The visual reading of fungal growth was carried out with an inverted mirror. For the azoles, the MIC is the lowest concentration of an antifungal that produces a substantial reduction in yeast growth (≥50%) and a 100% inhibition of the growth of filamentous fungi, in each case compared to the corresponding control.

Results and discussion

Chemistry

Our group recently reported a novel two-step methodology for synthesizing benzylic 1,2,3-triazole-4-carboxamide derivatives 3 [50]. The first step is a highly regioselective azide-enolate 1,3-dipolar cycloaddition (coupling benzyl azide 1/β-ketonitrile 2) in dimethylformamide to generate the benzylic 1,2,3-triazole-4-carbonitrile adducts 4, followed by their isolation and identification. The second step is a hydrolysis of the nitrile group to afford triazolic compounds 3 as antifungal agents.

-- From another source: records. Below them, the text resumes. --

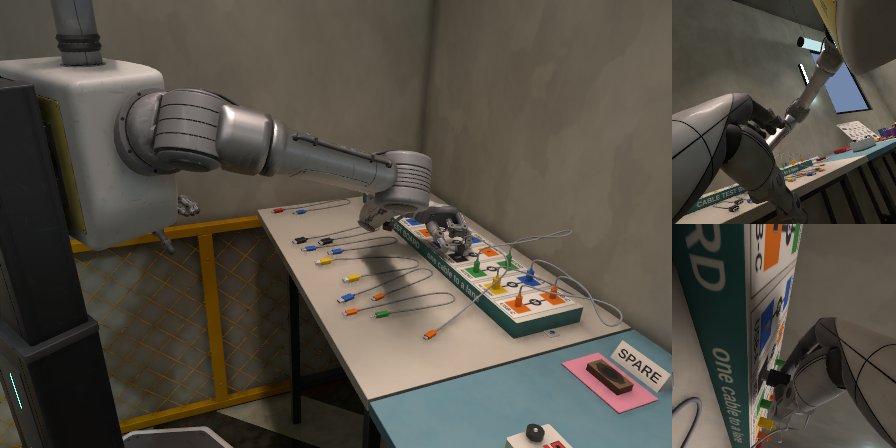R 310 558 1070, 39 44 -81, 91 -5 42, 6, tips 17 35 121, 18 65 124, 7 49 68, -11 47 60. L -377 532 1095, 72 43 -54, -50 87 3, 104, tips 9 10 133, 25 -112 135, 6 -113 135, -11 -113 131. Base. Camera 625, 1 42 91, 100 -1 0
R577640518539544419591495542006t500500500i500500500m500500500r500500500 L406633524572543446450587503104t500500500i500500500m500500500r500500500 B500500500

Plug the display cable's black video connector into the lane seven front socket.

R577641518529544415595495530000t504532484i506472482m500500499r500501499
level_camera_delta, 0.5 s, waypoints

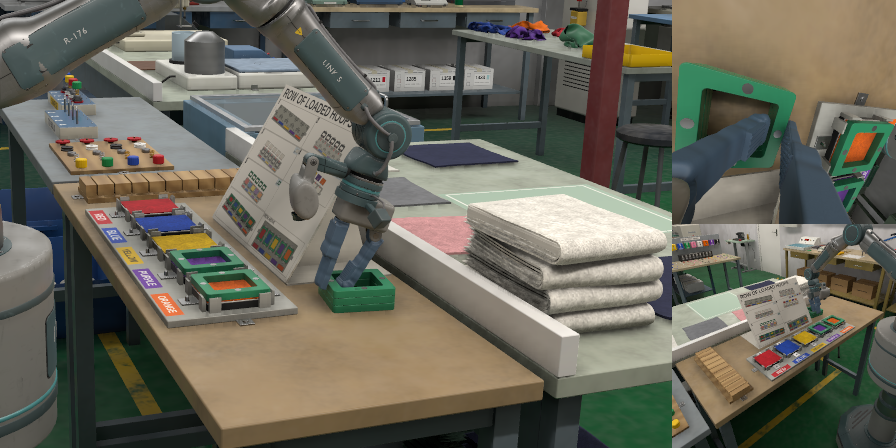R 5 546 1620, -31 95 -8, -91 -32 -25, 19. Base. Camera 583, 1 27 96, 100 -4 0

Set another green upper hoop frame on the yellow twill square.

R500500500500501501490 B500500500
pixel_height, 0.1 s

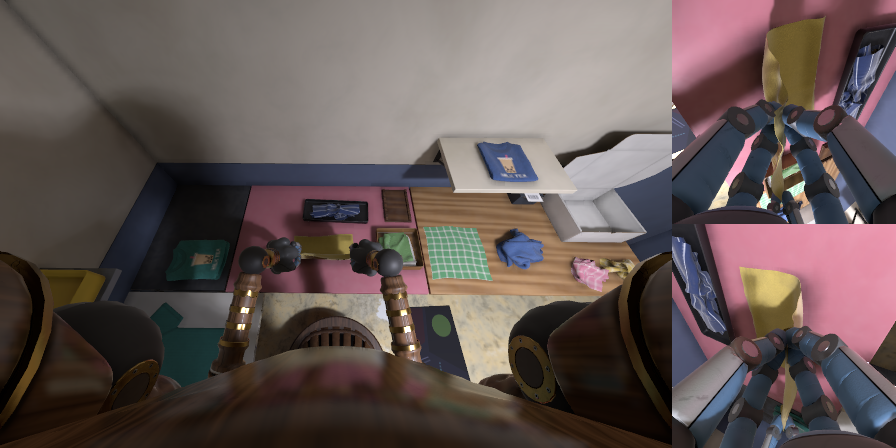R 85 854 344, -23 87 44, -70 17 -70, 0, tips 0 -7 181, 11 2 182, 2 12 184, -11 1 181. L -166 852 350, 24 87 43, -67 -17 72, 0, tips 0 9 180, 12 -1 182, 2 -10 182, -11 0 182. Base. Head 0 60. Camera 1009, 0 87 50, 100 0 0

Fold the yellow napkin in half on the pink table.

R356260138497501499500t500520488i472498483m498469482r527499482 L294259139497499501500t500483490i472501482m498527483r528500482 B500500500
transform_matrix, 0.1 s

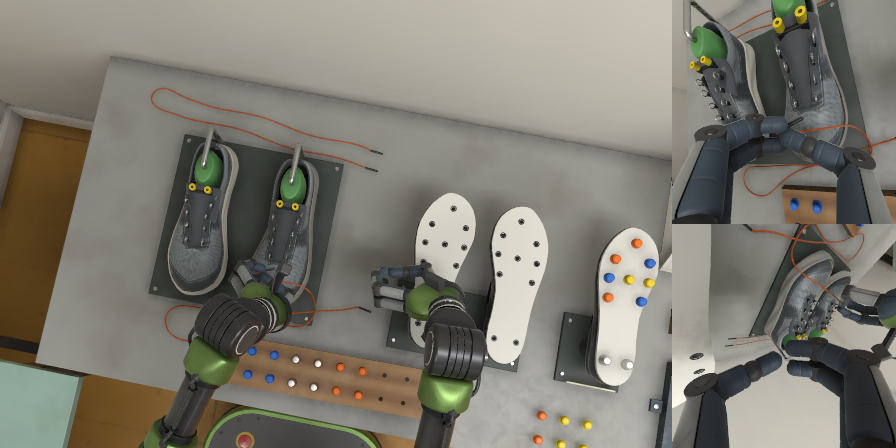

A library of novel benzylic 1,2,3-triazole-4-carboxamide derivatives was presently designed and then elaborated via an optimized protocol involving a one-pot reaction that facilitates the in situ hydrolysis of the nitrile (Scheme 3). Thirteen novel benzylic 1,2,3-triazole-4-carboxamides (3a-m) were obtained with acceptable yields (65-82%). For the current synthetic procedure, the solvent was tert-butanol rather than dimethylformamide. The latter, included in the previous two-step protocol, had the drawback of remaining in the reaction products during the purification process. Hence, the one-step methodology is eco-friendly. For the 1,3-dipolar cycloaddition (promoted by DBU), the temperature was 70 ºC and the reaction time 24 h. For the hydrolysis, the second part of the one-pot reaction was carried out at room temperature for 10 h. Anhydrous t-BuOH proved to be an excellent solvent.

Fungicidal activity

According to the microdilution techniques of antifungal susceptibility testing protocols (CLSI), itraconazole was prepared at ten concentrations from 16 µg/mL to 0.03 µg/mL, as shown in Table 1. The corresponding values in mmol/mL were determined and utilized for the solutions of 3a-3m.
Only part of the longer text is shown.